Volume > Issue > Denizens of a Pale Blue Dust Mote

Denizens of a Pale Blue Dust Mote

CULTURAL COUNTERPOINT

By Jason M. Morgan | July-August 2019
Jason M. Morgan teaches history, language, and philosophy at Reitaku University in Japan.

“All science has at present the object of dissuading man from his former respect for himself.” — Friedrich Nietzsche

 

One of the most famous photographs ever taken does not look much like a photograph. It hardly looks like anything, really. Some faint orange, green, and magenta bands transect a grainy black background, too controlled to be a work of modern art, yet far too empty to be a traditional portrait. What is this strange image?

If you study the photograph you will notice that around the middle of the faded orange shaft, in a side third of the frame (there is no discernible up, down, left, or right), there is a very small pinprick of washed-out cerulean glow. Without the benefit of an explanation, it would be nigh impossible to guess that this little sky-colored tenth-of-a-pixel in a field of muted earth tones is none other than Earth itself. The photograph is named for its smallest — and yet, once you have noticed it, most insistent — element: Pale Blue Dot.

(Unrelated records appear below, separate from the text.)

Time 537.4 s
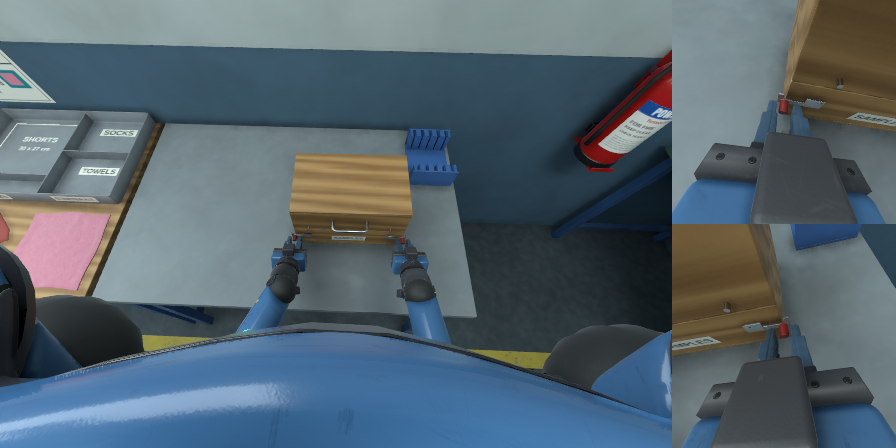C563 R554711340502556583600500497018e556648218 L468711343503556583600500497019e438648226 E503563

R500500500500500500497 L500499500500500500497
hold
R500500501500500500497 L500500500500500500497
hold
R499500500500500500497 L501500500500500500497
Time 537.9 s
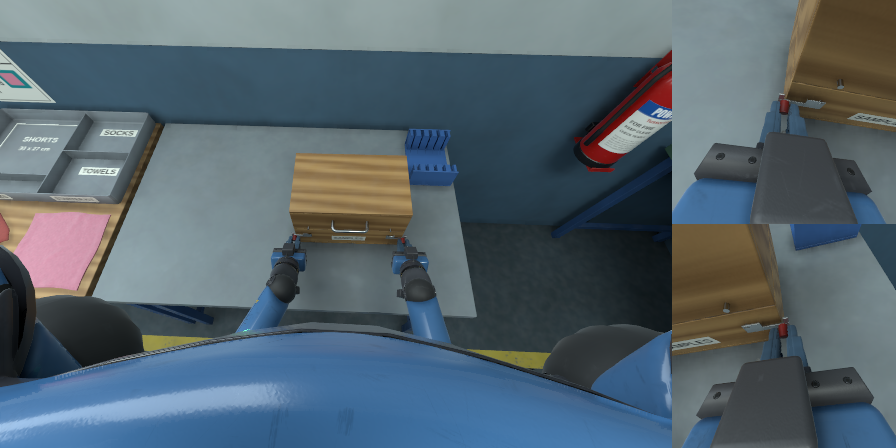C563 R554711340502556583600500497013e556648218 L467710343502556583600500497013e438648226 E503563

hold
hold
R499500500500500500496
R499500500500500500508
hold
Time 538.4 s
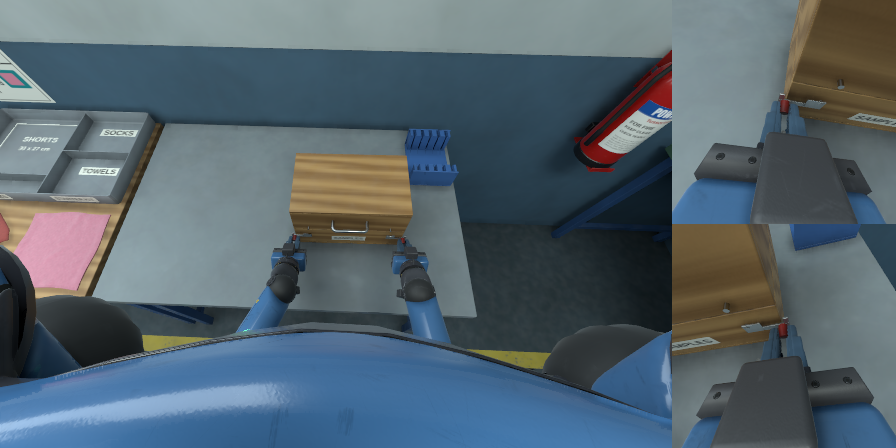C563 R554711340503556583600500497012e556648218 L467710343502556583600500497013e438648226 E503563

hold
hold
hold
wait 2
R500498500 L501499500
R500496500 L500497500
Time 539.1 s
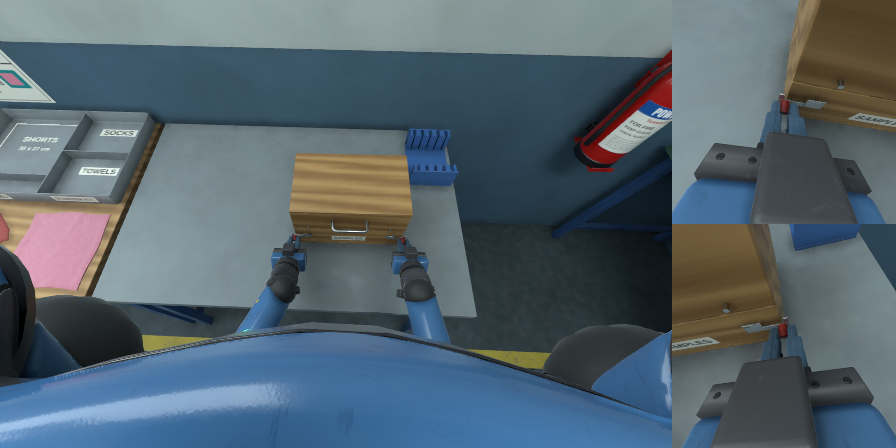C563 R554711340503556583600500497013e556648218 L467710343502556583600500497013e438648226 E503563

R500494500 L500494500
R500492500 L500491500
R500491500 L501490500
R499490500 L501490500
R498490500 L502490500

That this is a photograph and not a painting or drawing suggests that it was taken from very far away, and in fact, the image was taken on Valentine’s Day 1990, at a distance of four billion miles from its subject, us. This strange love letter to the human race was dashed off as the equipment used to produce it, the manmade spacecraft Voyager 1, sped away from us at a rate of approximately 38,000 miles an hour. Like Prince Genji scrawling a hasty poem as he was leaving a court lady’s chambers in the morning dew, Voyager 1 looked over its shoulder as it edged toward the interstellar medium to cast one last, longing look at the planet it would never visit again.

To be more precise, it wasn’t Voyager 1 that took the photograph; it was Carl Sagan. Anyone who was of age in the 1980s will remember this decorated astronomer, Pulitzer Prize-winning author, and master publicist. Sagan is famous for his many books, but most of all for Cosmos (1980; also made into a PBS television series), in which he strove to impress upon us our overall insignificance in a universe of big planets, raging supernovae, and yawning gulfs of oil-black space.